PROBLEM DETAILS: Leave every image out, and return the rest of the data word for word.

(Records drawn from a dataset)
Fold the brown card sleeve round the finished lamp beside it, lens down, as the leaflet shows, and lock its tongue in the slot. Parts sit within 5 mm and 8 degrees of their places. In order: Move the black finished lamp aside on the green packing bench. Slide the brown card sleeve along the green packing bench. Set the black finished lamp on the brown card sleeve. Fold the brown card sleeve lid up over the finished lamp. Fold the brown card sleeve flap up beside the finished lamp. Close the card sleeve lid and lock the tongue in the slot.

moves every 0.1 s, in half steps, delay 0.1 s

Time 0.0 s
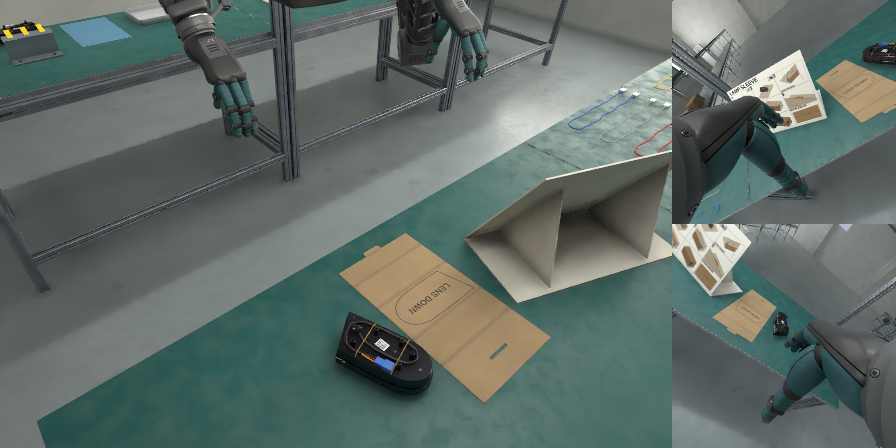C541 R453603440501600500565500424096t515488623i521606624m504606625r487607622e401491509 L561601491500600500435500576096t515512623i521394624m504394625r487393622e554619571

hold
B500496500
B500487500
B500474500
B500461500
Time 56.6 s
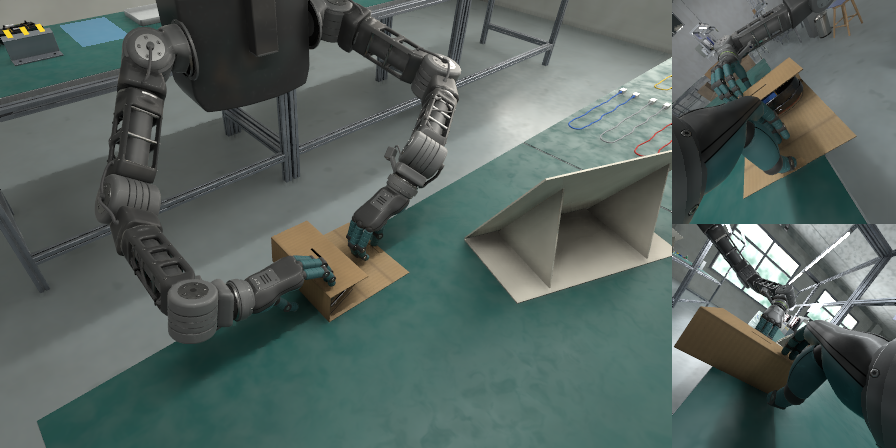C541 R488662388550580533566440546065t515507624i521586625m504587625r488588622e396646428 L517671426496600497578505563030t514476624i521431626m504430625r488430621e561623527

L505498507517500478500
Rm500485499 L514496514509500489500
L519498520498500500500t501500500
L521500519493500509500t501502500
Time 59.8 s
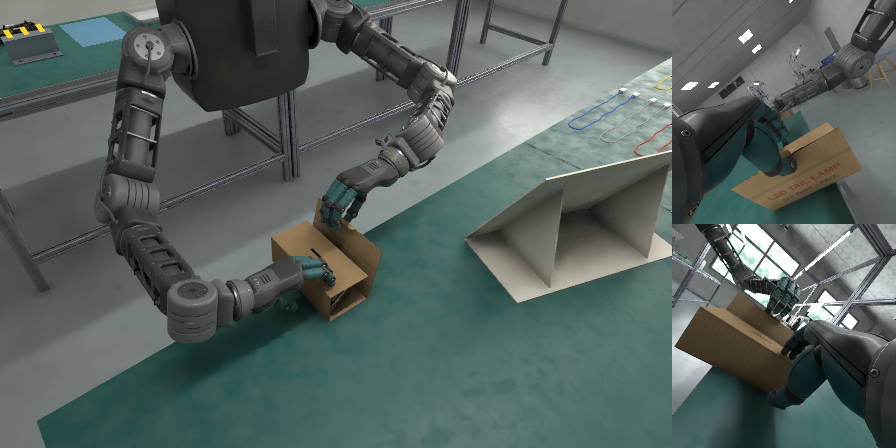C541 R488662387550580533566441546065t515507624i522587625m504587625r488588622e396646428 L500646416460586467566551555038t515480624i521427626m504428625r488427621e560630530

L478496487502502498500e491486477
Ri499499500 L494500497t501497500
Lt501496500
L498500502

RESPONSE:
Fold the brown card sleeve round the finished lamp beside it, lens down, as the leaflet shows, and lock its tongue in the slot. Parts sit within 5 mm and 8 degrees of their places. In order: Move the black finished lamp aside on the green packing bench. Slide the brown card sleeve along the green packing bench. Set the black finished lamp on the brown card sleeve. Fold the brown card sleeve lid up over the finished lamp. Fold the brown card sleeve flap up beside the finished lamp. Close the card sleeve lid and lock the tongue in the slot.

moves every 0.1 s, in half steps, delay 0.1 s

Time 0.0 s
C541 R453603440501600500565500424096t515488623i521606624m504606625r487607622e401491509 L561601491500600500435500576096t515512623i521394624m504394625r487393622e554619571

hold
B500496500
B500487500
B500474500
B500461500
Time 56.6 s
C541 R488662388550580533566440546065t515507624i521586625m504587625r488588622e396646428 L517671426496600497578505563030t514476624i521431626m504430625r488430621e561623527

L505498507517500478500
Rm500485499 L514496514509500489500
L519498520498500500500t501500500
L521500519493500509500t501502500
Time 59.8 s
C541 R488662387550580533566441546065t515507624i522587625m504587625r488588622e396646428 L500646416460586467566551555038t515480624i521427626m504428625r488427621e560630530

L478496487502502498500e491486477
Ri499499500 L494500497t501497500
Lt501496500
L498500502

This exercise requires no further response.